July 11, 2023—Verve Medical, Inc., an early-stage medical device company headquartered in Phoenix, Arizona, announced that it has received approval from the FDA to initiate its NOVEL-Denervation pivotal investigational device exemption (IDE) trial of the company’s minimally invasive, nonvascular transurethral Verve renal pelvic denervation (RPD) system for the treatment of uncontrolled hypertension.

According to the company, the NOVEL—“natural orifice via renal pelvis denervation”—pivotal IDE trial will be a sham-controlled, double-blinded study composed of up to 300 patients randomized 2:1. The trial is designed to determine the safety and efficacy of the Verve RPD system to treat hypertension.

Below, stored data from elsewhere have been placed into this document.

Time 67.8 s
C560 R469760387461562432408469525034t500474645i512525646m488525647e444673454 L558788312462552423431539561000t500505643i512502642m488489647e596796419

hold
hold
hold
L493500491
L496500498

Verve Medical stated that its method accesses the renal nerves through the natural orifice of the urethra, like a common urology procedure. The Verve RPD system ablates afferent and efferent nerves in the renal pelvis. The company stated that this approach may be more effective because of the increased density of innervation in the renal pelvis, where easier access can be obtained than with renal denervation approaches via the renal artery.

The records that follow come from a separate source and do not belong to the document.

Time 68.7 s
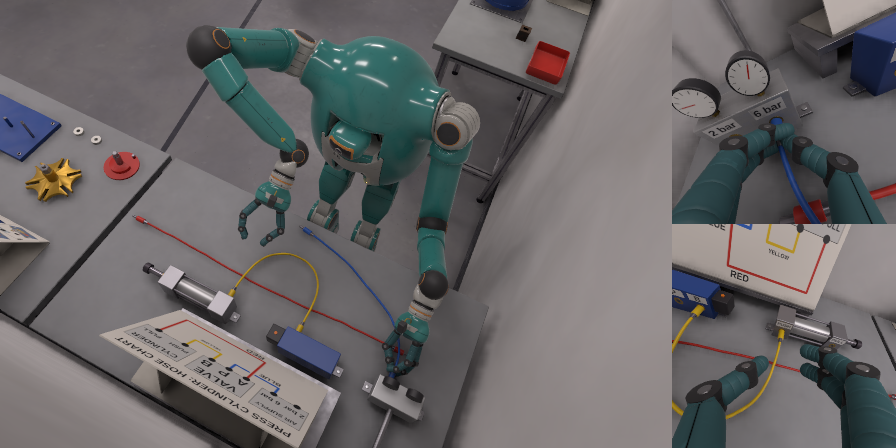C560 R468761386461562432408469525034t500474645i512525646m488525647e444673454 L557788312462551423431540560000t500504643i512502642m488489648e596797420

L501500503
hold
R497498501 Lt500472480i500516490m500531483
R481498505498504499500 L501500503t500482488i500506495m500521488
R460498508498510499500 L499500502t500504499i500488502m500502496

In November 2022, the company announced that the results of the Verve feasibility study were published by Dagmara Hering, MD, et al in Hypertension (2022;79:2787-2795). The feasibility study findings included a therapeutically significant blood pressure (BP) reduction for 100% of treated patients with uncontrolled hypertension. Verve’s modality reduced mean 24-hour systolic BP by 20.3 mm Hg and systolic BP as measured in a doctor’s office setting (utilizing the SPRINT method) by 22.4 mm Hg at the 2-month primary endpoint.

The feasibility study of the Verve RPD system showed durability to at least 1 year in patients with uncontrolled hypertension, noted the company in the current press release.